All recommendations are for production configurations, including performance testing. For test configurations, like training or functional testing, you can use less expensive options. However, you should adjust or rebuild if performance is an issue.

Overall recommendations

CPU and memory recommendations

  • The general GitLab Gitaly node recommendations for CPU and Memory assume relatively even loading across repositories. GPT testing of any non-characteristic repositories and/or SRE monitoring of Gitaly metrics may inform when to choose memory and/or CPU higher than general recommendations.

To accommodate:

  • Git Pack file operations are memory and CPU intensive.
  • If repository commit traffic is dense, large, or very frequent, then more CPU and Memory are required to handle the load. Patterns such as storing binaries and/or busy or large monorepos are examples that can cause high loading.

Disk I/O recommendations

  • Use only SSD storage and the class of EBS storage that suites your durability and speed requirements.
  • When not using provisioned EBS IO, EBS volume size determines the I/O level, so provisioning volumes that are much larger than needed can be the least expensive way to improve EBS IO.
  • If Gitaly performance monitoring shows signs of disk stress then one of the provisioned IOPs levels can be chosen.
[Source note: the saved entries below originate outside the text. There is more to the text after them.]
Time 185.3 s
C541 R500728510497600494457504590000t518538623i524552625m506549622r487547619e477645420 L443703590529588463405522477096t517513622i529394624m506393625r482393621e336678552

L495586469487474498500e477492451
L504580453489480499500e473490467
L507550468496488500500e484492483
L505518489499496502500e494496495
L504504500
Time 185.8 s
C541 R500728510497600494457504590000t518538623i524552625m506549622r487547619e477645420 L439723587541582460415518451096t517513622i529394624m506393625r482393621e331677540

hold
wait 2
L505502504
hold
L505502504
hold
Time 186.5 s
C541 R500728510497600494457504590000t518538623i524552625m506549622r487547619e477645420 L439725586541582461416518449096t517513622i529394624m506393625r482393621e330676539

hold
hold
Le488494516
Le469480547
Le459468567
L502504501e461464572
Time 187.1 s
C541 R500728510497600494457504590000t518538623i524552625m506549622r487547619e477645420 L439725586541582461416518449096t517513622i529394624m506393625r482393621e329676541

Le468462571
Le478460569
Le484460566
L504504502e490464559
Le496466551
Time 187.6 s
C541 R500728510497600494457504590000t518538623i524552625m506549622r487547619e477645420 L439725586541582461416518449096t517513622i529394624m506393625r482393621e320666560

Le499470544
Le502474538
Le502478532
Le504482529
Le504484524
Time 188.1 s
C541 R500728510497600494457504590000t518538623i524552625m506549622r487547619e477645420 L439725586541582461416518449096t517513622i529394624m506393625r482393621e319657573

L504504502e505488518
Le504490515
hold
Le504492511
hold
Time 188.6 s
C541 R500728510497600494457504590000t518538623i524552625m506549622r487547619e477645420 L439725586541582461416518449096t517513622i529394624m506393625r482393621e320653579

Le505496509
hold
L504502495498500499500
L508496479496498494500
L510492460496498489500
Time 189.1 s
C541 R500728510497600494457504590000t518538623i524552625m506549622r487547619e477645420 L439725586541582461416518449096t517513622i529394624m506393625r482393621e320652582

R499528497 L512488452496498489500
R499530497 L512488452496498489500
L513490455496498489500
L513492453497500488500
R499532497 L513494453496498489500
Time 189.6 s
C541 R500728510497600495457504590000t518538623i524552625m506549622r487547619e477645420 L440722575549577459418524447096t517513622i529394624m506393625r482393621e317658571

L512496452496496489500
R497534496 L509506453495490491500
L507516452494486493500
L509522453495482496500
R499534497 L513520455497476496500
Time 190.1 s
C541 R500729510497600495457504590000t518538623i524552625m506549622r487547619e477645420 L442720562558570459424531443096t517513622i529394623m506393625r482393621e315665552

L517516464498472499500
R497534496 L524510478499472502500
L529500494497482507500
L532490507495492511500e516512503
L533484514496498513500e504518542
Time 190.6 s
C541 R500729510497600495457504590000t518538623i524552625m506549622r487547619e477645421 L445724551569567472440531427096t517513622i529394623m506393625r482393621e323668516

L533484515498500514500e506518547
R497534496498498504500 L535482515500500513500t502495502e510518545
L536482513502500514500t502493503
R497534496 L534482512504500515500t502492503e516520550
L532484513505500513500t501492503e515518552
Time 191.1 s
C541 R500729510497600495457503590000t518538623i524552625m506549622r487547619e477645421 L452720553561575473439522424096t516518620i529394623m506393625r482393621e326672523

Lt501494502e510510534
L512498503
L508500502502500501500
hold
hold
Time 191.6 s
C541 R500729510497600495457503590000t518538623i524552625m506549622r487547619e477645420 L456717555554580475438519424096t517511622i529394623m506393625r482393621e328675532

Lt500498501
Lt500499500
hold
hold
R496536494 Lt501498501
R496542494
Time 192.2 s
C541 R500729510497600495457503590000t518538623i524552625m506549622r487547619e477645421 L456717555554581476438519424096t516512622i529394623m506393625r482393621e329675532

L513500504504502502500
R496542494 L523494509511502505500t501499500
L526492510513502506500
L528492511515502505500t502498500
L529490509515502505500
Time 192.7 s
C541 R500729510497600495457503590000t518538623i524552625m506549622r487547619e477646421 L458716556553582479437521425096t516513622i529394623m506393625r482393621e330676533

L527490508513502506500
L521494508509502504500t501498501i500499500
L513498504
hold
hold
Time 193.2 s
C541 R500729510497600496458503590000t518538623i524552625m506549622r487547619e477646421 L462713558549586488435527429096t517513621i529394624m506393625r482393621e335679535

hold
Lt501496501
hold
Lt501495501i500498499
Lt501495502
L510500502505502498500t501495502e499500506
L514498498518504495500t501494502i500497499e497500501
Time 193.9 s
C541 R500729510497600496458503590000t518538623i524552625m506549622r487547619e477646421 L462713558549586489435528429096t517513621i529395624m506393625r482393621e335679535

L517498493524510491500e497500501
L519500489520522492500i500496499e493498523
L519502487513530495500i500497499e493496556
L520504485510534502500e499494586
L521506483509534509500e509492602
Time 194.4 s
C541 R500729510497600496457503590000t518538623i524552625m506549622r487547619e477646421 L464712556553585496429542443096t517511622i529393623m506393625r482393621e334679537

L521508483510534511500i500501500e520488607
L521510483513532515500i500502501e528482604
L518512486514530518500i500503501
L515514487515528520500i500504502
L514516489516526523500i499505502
Note that EBS IOPs levels also have enhanced durability which may be appealing for some implementations aside from performance considerations.

To accommodate:

  • Gitaly storage is expected to be local (not NFS of any type including EFS).
  • Gitaly servers also need disk space for building and caching Git pack files. This is above and beyond the permanent storage of your Git Repositories.
  • Git Pack files are cached in Gitaly. Creation of pack files in temporary disk benefits from fast disk, and disk caching of pack files benefits from ample disk space.

Network I/O recommendations

  • Use only instance types from the list of ones that support ENA advanced networking to ensure that cluster replication latency is not due to instance level network I/O bottlenecking.
  • Choose instances with sizes with more than 10 Gbps - but only if needed and only when having proven a node level network bottleneck with monitoring and/or stress testing.

To accommodate:

  • Gitaly nodes do the main work of streaming repositories for push and pull operations (to add development endpoints, and to CI/CD).
  • Gitaly servers need reasonable low latency between cluster nodes and with Praefect services in order for the cluster to maintain operational and data integrity.
  • Gitaly nodes should be selected with network bottlenecking avoidance as a primary consideration.
  • Gitaly nodes should be monitored for network saturation.
  • Not all networking issues can be solved through optimizing the node level networking:
    • Gitaly cluster node replication depends on all networking between nodes.
    • Gitaly networking performance to pull and push endpoints depends on all networking in between.

AWS Gitaly backup

Due to the nature of how Praefect tracks the replication metadata of Gitaly disk information, the best backup method is the official backup and restore Rake tasks.

AWS Gitaly recovery

Gitaly Cluster does not support snapshot backups as these can cause issues where the Praefect database becomes out of syn with the disk storage. Due to the nature of how Praefect rebuilds the replication metadata of Gitaly disk information during a restore, the best recovery method is the official backup and restore Rake tasks.

Gitaly HA in EKS quick start

The AWS GitLab Cloud Native Hybrid on EKS Quick Start for GitLab Cloud Native implements Gitaly as a multi-zone, self-healing infrastructure. It has specific code for reestablishing a Gitaly node when one fails, including AZ failure.

Gitaly long term management

Gitaly node disk sizes will need to be monitored and increased to accommodate Git repository growth and Gitaly temporary and caching storage needs. The storage configuration on all nodes should be kept identical.